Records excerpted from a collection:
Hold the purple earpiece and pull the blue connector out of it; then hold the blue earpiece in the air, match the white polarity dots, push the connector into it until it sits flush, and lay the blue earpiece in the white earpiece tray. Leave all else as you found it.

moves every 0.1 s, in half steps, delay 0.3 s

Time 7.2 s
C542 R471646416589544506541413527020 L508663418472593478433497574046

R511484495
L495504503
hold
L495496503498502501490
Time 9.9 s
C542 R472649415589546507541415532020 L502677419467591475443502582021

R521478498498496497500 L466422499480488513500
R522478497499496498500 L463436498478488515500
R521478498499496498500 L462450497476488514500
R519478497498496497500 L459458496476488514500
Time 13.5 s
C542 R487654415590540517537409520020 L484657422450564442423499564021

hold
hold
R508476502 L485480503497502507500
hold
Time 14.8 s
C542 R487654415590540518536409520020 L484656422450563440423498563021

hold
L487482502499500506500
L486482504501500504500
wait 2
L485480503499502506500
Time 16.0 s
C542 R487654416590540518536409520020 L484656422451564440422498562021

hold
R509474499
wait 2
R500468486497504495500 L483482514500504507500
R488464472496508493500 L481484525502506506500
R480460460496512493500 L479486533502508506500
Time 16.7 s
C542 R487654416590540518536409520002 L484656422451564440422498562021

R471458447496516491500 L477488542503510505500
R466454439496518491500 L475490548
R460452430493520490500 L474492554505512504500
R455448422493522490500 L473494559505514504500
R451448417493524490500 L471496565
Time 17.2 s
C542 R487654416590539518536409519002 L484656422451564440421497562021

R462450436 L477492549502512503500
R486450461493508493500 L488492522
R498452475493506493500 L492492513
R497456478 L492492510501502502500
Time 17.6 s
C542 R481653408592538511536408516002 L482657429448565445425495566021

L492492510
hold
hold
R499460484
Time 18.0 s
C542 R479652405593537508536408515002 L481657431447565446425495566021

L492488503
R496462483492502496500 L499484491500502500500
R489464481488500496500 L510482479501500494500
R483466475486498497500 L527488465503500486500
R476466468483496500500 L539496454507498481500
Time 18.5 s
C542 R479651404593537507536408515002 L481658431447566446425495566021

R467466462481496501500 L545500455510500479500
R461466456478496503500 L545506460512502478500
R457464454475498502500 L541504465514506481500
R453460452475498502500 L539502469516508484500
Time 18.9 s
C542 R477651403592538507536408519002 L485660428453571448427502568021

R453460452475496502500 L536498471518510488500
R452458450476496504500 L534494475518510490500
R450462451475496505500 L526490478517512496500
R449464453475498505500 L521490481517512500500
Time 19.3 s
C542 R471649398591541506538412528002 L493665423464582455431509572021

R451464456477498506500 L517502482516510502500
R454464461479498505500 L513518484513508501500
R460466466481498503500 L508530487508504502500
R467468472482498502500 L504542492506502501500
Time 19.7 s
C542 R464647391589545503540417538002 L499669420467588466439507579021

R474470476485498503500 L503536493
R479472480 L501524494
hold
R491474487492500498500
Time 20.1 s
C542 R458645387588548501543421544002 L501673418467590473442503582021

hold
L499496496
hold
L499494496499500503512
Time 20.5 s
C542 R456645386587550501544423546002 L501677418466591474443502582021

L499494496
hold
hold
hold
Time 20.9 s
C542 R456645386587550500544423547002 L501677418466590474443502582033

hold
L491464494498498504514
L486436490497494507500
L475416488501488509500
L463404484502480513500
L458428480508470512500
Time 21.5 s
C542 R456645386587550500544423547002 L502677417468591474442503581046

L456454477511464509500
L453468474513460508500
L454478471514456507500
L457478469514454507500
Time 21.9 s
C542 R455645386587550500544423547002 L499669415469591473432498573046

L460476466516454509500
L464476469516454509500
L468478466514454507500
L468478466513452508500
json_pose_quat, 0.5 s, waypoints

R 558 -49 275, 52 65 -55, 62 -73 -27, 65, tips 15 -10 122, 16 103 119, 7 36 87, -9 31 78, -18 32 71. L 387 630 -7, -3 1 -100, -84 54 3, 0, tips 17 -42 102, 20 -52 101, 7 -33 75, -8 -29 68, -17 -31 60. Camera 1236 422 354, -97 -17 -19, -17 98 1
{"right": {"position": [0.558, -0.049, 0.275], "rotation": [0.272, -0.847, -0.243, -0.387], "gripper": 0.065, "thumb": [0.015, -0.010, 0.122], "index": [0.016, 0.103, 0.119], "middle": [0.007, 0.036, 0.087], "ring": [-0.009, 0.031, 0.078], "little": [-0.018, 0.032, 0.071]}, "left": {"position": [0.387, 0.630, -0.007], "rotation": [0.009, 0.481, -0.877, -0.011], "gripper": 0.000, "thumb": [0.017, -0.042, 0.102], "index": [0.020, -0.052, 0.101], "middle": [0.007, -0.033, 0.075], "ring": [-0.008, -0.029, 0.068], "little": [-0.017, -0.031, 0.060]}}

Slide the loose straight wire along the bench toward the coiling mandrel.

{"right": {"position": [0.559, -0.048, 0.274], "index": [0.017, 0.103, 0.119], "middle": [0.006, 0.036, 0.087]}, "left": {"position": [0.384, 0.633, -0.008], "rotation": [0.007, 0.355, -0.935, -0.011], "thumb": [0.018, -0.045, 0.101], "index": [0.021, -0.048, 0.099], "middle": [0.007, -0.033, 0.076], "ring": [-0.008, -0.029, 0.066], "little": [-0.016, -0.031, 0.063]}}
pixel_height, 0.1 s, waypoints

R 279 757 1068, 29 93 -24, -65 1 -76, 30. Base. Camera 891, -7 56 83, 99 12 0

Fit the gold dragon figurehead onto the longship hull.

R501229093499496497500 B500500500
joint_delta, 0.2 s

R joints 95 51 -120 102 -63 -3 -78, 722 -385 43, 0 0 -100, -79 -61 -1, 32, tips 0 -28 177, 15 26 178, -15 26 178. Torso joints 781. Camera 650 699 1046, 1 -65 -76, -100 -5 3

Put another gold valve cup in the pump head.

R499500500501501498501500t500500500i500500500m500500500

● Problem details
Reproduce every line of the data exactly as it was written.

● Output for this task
Hold the purple earpiece and pull the blue connector out of it; then hold the blue earpiece in the air, match the white polarity dots, push the connector into it until it sits flush, and lay the blue earpiece in the white earpiece tray. Leave all else as you found it.

moves every 0.1 s, in half steps, delay 0.3 s

Time 7.2 s
C542 R471646416589544506541413527020 L508663418472593478433497574046

R511484495
L495504503
hold
L495496503498502501490
Time 9.9 s
C542 R472649415589546507541415532020 L502677419467591475443502582021

R521478498498496497500 L466422499480488513500
R522478497499496498500 L463436498478488515500
R521478498499496498500 L462450497476488514500
R519478497498496497500 L459458496476488514500
Time 13.5 s
C542 R487654415590540517537409520020 L484657422450564442423499564021

hold
hold
R508476502 L485480503497502507500
hold
Time 14.8 s
C542 R487654415590540518536409520020 L484656422450563440423498563021

hold
L487482502499500506500
L486482504501500504500
wait 2
L485480503499502506500
Time 16.0 s
C542 R487654416590540518536409520020 L484656422451564440422498562021

hold
R509474499
wait 2
R500468486497504495500 L483482514500504507500
R488464472496508493500 L481484525502506506500
R480460460496512493500 L479486533502508506500
Time 16.7 s
C542 R487654416590540518536409520002 L484656422451564440422498562021

R471458447496516491500 L477488542503510505500
R466454439496518491500 L475490548
R460452430493520490500 L474492554505512504500
R455448422493522490500 L473494559505514504500
R451448417493524490500 L471496565
Time 17.2 s
C542 R487654416590539518536409519002 L484656422451564440421497562021

R462450436 L477492549502512503500
R486450461493508493500 L488492522
R498452475493506493500 L492492513
R497456478 L492492510501502502500
Time 17.6 s
C542 R481653408592538511536408516002 L482657429448565445425495566021

L492492510
hold
hold
R499460484
Time 18.0 s
C542 R479652405593537508536408515002 L481657431447565446425495566021

L492488503
R496462483492502496500 L499484491500502500500
R489464481488500496500 L510482479501500494500
R483466475486498497500 L527488465503500486500
R476466468483496500500 L539496454507498481500
Time 18.5 s
C542 R479651404593537507536408515002 L481658431447566446425495566021

R467466462481496501500 L545500455510500479500
R461466456478496503500 L545506460512502478500
R457464454475498502500 L541504465514506481500
R453460452475498502500 L539502469516508484500
Time 18.9 s
C542 R477651403592538507536408519002 L485660428453571448427502568021

R453460452475496502500 L536498471518510488500
R452458450476496504500 L534494475518510490500
R450462451475496505500 L526490478517512496500
R449464453475498505500 L521490481517512500500
Time 19.3 s
C542 R471649398591541506538412528002 L493665423464582455431509572021

R451464456477498506500 L517502482516510502500
R454464461479498505500 L513518484513508501500
R460466466481498503500 L508530487508504502500
R467468472482498502500 L504542492506502501500
Time 19.7 s
C542 R464647391589545503540417538002 L499669420467588466439507579021

R474470476485498503500 L503536493
R479472480 L501524494
hold
R491474487492500498500
Time 20.1 s
C542 R458645387588548501543421544002 L501673418467590473442503582021

hold
L499496496
hold
L499494496499500503512
Time 20.5 s
C542 R456645386587550501544423546002 L501677418466591474443502582021

L499494496
hold
hold
hold
Time 20.9 s
C542 R456645386587550500544423547002 L501677418466590474443502582033

hold
L491464494498498504514
L486436490497494507500
L475416488501488509500
L463404484502480513500
L458428480508470512500
Time 21.5 s
C542 R456645386587550500544423547002 L502677417468591474442503581046

L456454477511464509500
L453468474513460508500
L454478471514456507500
L457478469514454507500
Time 21.9 s
C542 R455645386587550500544423547002 L499669415469591473432498573046

L460476466516454509500
L464476469516454509500
L468478466514454507500
L468478466513452508500
json_pose_quat, 0.5 s, waypoints

R 558 -49 275, 52 65 -55, 62 -73 -27, 65, tips 15 -10 122, 16 103 119, 7 36 87, -9 31 78, -18 32 71. L 387 630 -7, -3 1 -100, -84 54 3, 0, tips 17 -42 102, 20 -52 101, 7 -33 75, -8 -29 68, -17 -31 60. Camera 1236 422 354, -97 -17 -19, -17 98 1
{"right": {"position": [0.558, -0.049, 0.275], "rotation": [0.272, -0.847, -0.243, -0.387], "gripper": 0.065, "thumb": [0.015, -0.010, 0.122], "index": [0.016, 0.103, 0.119], "middle": [0.007, 0.036, 0.087], "ring": [-0.009, 0.031, 0.078], "little": [-0.018, 0.032, 0.071]}, "left": {"position": [0.387, 0.630, -0.007], "rotation": [0.009, 0.481, -0.877, -0.011], "gripper": 0.000, "thumb": [0.017, -0.042, 0.102], "index": [0.020, -0.052, 0.101], "middle": [0.007, -0.033, 0.075], "ring": [-0.008, -0.029, 0.068], "little": [-0.017, -0.031, 0.060]}}

Slide the loose straight wire along the bench toward the coiling mandrel.

{"right": {"position": [0.559, -0.048, 0.274], "index": [0.017, 0.103, 0.119], "middle": [0.006, 0.036, 0.087]}, "left": {"position": [0.384, 0.633, -0.008], "rotation": [0.007, 0.355, -0.935, -0.011], "thumb": [0.018, -0.045, 0.101], "index": [0.021, -0.048, 0.099], "middle": [0.007, -0.033, 0.076], "ring": [-0.008, -0.029, 0.066], "little": [-0.016, -0.031, 0.063]}}
pixel_height, 0.1 s, waypoints

R 279 757 1068, 29 93 -24, -65 1 -76, 30. Base. Camera 891, -7 56 83, 99 12 0

Fit the gold dragon figurehead onto the longship hull.

R501229093499496497500 B500500500
joint_delta, 0.2 s

R joints 95 51 -120 102 -63 -3 -78, 722 -385 43, 0 0 -100, -79 -61 -1, 32, tips 0 -28 177, 15 26 178, -15 26 178. Torso joints 781. Camera 650 699 1046, 1 -65 -76, -100 -5 3

Put another gold valve cup in the pump head.

R499500500501501498501500t500500500i500500500m500500500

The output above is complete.